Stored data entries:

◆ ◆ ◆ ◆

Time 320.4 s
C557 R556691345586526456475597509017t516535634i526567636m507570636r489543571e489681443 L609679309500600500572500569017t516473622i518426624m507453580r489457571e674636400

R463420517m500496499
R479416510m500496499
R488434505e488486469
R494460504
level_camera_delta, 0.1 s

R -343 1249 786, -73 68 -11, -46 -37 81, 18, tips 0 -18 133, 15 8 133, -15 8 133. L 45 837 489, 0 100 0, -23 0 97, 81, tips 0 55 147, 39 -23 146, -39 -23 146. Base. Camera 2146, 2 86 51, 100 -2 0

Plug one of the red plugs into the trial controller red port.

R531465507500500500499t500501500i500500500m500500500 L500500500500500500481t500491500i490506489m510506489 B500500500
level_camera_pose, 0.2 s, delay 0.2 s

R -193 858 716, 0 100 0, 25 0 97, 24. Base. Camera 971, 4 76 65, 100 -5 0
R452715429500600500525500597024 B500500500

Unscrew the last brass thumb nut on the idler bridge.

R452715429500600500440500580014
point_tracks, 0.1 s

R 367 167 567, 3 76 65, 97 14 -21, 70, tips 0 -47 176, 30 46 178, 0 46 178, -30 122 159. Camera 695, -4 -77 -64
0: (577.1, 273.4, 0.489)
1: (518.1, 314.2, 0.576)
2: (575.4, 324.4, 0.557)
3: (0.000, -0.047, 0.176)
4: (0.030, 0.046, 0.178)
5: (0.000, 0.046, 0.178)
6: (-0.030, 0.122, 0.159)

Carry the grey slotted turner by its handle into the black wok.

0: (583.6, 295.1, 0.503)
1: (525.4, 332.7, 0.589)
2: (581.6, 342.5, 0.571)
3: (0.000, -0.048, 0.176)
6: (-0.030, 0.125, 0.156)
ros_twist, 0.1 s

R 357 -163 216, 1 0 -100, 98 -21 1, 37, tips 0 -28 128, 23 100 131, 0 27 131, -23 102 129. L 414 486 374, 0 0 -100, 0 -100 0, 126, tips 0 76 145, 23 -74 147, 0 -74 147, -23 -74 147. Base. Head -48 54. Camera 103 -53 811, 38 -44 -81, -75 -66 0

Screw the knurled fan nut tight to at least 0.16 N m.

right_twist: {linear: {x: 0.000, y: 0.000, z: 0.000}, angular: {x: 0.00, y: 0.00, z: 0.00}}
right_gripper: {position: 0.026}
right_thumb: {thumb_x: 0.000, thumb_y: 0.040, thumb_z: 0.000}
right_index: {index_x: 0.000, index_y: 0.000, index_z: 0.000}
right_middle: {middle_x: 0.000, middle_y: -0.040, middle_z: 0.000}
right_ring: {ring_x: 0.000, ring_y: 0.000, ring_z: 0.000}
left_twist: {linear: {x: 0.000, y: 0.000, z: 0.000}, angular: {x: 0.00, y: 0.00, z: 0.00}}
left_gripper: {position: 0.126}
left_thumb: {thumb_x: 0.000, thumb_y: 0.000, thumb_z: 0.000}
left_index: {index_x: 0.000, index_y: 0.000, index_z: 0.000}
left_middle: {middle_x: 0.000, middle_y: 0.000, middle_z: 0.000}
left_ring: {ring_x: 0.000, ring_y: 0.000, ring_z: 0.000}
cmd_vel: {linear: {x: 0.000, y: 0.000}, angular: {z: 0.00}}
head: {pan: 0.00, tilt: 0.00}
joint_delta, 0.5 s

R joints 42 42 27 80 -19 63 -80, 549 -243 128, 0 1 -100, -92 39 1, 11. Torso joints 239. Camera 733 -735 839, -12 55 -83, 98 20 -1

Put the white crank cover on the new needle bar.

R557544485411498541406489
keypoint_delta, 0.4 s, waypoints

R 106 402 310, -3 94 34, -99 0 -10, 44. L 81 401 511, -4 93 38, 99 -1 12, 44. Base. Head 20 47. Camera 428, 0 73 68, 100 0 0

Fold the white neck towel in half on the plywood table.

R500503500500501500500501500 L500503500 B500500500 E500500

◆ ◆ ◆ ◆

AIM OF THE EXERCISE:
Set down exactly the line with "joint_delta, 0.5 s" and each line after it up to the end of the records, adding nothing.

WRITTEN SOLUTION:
joint_delta, 0.5 s

R joints 42 42 27 80 -19 63 -80, 549 -243 128, 0 1 -100, -92 39 1, 11. Torso joints 239. Camera 733 -735 839, -12 55 -83, 98 20 -1

Put the white crank cover on the new needle bar.

R557544485411498541406489
keypoint_delta, 0.4 s, waypoints

R 106 402 310, -3 94 34, -99 0 -10, 44. L 81 401 511, -4 93 38, 99 -1 12, 44. Base. Head 20 47. Camera 428, 0 73 68, 100 0 0

Fold the white neck towel in half on the plywood table.

R500503500500501500500501500 L500503500 B500500500 E500500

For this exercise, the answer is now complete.